Я перевернул латунь на ладони, нашёл большим пальцем выщербленный угол гравировки — тот же, что и на первой, — и опустил зажигалку в карман, где уже лежала её сестра. Они стукнулись друг о друга глухо, как две гильзы. Наверху завели мотор, и по своду посыпалась сухая земля, мне на лицо.
Глава 26
«База на голове»
Серое небо над полем ещё не отделилось от тёмной кромки дамб, когда они пришли — в тот самый час, что я обещал своим неделей раньше, и пришли не так, как приходили прежние: не цепью прочёсывания по тропе, не вертушкой-другой на одну деревню, чтобы пожечь и уйти к обеду, а всем своим железом разом, тяжело и навсегда, и от первого же гула, прокатившегося по земле над головой, кончилось старое и началось то, чего я ждал и боялся весь этот год.
Я лежал у самого устья вентшахты, в термитнике на краю бывшего рисового поля, и смотрел в дырочку не больше монеты, ту, что мы оставляли для глаза и воздуха. Сначала пришёл звук — низкий, многослойный, не похожий на знакомый посвист одиночного «Хьюи», а будто само небо завели мотором и пустили на малых оборотах. Потом небо потемнело. Они шли волнами, по дюжине, по полторы дюжины в волне, грузные, брюхатые, и от каждой волны рисовая вода в поле приседала ребристыми кругами и трава ложилась плашмя, как под ладонью. Я считал их — холодно, по привычке прежнего ремесла, не из азарта, а потому что число это надо было знать, и число выходило такое, какого здесь не садилось ни разу: не рейд, не налёт, не вылазка из Бьенхоа. Дивизия. Они привезли сюда целую дивизию и ставили её прямо мне на голову.

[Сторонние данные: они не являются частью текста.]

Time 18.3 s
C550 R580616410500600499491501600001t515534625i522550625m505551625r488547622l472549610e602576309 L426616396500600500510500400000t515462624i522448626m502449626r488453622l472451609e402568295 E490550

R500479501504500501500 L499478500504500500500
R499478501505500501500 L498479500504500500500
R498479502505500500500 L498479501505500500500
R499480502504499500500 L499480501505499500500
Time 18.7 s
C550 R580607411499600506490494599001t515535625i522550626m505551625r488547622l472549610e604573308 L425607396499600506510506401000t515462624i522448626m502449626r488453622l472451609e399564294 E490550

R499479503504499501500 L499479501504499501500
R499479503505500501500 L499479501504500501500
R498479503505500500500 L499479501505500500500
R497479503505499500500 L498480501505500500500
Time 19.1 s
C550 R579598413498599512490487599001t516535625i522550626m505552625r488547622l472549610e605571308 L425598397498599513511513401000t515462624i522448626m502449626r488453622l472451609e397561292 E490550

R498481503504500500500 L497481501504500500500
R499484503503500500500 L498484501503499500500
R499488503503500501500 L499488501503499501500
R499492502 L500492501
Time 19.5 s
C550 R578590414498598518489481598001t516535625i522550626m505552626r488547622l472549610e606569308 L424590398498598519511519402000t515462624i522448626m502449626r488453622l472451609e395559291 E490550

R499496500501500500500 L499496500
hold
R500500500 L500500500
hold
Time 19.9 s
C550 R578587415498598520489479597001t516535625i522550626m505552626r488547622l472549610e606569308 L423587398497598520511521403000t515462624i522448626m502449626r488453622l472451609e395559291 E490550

Машины садились на сухое, на стерню, поднимая бурые столбы пыли, и из их раскрытых брюх выливалась пехота — не пугливые сайгонцы, что жмутся к броне и палят в белый свет, а рослые, неторопливые, уверенные в своём железе люди, которые шли по нашей земле так, будто она уже была их. Я смотрел на них холодным глазом мастера и видел не врага вообще, не плакат, а работу: вот они растягиваются охранением, грамотно, секторами, прикрывая площадку; вот за первой волной идёт вторая, не с людьми, а с грузом — катушки колючей проволоки, мешки, ящики, длинные хоботы каких-то труб; вот садится тяжёлое — приземистые тупорылые машины, которых я тоже узнал по нутру, по той памяти, что ещё тлела во мне и подсказывала имя прежде, чем глаз разбирал очертания: бульдозеры. Они привезли бульдозеры. И там, где сейчас стояло жнивьё и горбились наши термитники с глазами вентшахт, через неделю встанет ровный, голый, выскобленный до глины плац, обнесённый проволокой, набитый людьми, генераторами и пушками, — лагерь, крепость, заноза в самом сердце зоны, которую мы держали полтора десятка лет от французов до них.